May 16 Wednesday – Sam was en route on the S.S. New York for Southampton, London and Paris. He wrote to Livy.
Livy darling, I shall reach London this evening, no doubt; & then I shall seem very close to you & those others. It makes me joyful; & pretty impatient, too. The voyage makes a long, long interval, & conspicuously blank one, on account of the absence of letters from you. …
Phillip Bright is on board, sunburnt & skinned, from a voyage around the world. He sits by me at table, & is ever so nice. Willie Winter sits at my other side. I have known him a quarter of a century. He is 57, & knew Kate Field when she was 16 & he 18. [Note: William Winter, dramatic critic of the N.Y. Tribune; Philip Bright has not been further identified]
Sam also related that H.H. Rogers called him back into his office the last time he saw him and said privately, “If you get short, draw on me.” Sam noted Rogers made no limit and also relayed a message that Mrs. Annie Rogers gave him, that H.H. would be “very lonely” once Sam left. He added that he was “writing a review of Fenimore Cooper’s Deerslayer — the most idiotic book I ever saw.” He was eager to get back to see her and the family [MTP].
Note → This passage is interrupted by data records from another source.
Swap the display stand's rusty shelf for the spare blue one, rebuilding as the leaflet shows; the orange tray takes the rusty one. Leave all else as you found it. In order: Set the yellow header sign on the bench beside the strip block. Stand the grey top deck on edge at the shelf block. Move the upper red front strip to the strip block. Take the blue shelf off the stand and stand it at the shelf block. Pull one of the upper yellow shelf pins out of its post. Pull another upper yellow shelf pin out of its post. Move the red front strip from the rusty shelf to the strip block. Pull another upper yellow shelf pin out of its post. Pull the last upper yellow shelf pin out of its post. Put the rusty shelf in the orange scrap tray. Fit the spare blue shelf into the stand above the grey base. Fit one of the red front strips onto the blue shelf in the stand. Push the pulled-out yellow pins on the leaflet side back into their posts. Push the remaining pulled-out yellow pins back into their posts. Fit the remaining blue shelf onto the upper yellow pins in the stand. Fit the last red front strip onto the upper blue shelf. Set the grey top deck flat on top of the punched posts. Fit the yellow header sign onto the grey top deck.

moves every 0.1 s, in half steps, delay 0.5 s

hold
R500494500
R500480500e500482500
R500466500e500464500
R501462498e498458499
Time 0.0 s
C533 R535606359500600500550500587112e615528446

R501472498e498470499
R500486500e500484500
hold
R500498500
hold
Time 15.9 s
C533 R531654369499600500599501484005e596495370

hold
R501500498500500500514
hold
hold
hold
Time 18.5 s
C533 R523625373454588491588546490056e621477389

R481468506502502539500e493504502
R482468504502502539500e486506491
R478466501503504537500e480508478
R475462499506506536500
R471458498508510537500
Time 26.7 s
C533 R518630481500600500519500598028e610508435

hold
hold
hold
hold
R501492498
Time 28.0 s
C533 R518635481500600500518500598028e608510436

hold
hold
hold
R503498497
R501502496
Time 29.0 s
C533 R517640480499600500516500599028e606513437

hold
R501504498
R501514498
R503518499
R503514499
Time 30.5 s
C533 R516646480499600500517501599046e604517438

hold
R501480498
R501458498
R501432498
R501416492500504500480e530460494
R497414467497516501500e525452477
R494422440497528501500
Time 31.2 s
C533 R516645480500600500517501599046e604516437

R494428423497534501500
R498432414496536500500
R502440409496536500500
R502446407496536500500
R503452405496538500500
Sam also wrote to Henry H. Rogers, thanking him for offering a draw on him if he ran short of funds. Sam observed that Rogers was “just about arriving home,” from his ten-day trip to W. Virginia with John Dustin Archbold, who Sam playfully called the coffee-cooler’s bottle-holder (a reference to the Negro boxer Frank Craig prize-fight they’d attended together — see Dec. 30, 1893). Sam complained of lumbago. He also relayed that he’d told Frank Bliss to stay in touch with William Evarts Benjamin on the Uniform Edition of his works; and that Livy would be agreeable to Bliss publishing PW by subscription on the basis of “half of the profits above cost of manufacture,” the same sort of deal he’d made with Frank’s father, Elisha Bliss, on TA. Sam told of his writing work done on the voyage:
I have been at work on a magazine article all through this trip, but I didn’t get it finished. That is because it will make three articles. The first is nearly done & the notes are made for the other two & the articles themselves blocked out in my head [MTHHR 53-4]. Note: Sam conceived “Fenimore Cooper’s Literary Offenses” as the beginning of a series to be called “Studies in Literary Criticism.”
The S.S. New York reached Southampton in the evening and Sam traveled to London. On July 4, he mentioned in a letter to Chatto & Windus that he left a letter on this date for Cara Rogers Duff at Brown’s Hotel on Dover Street in London.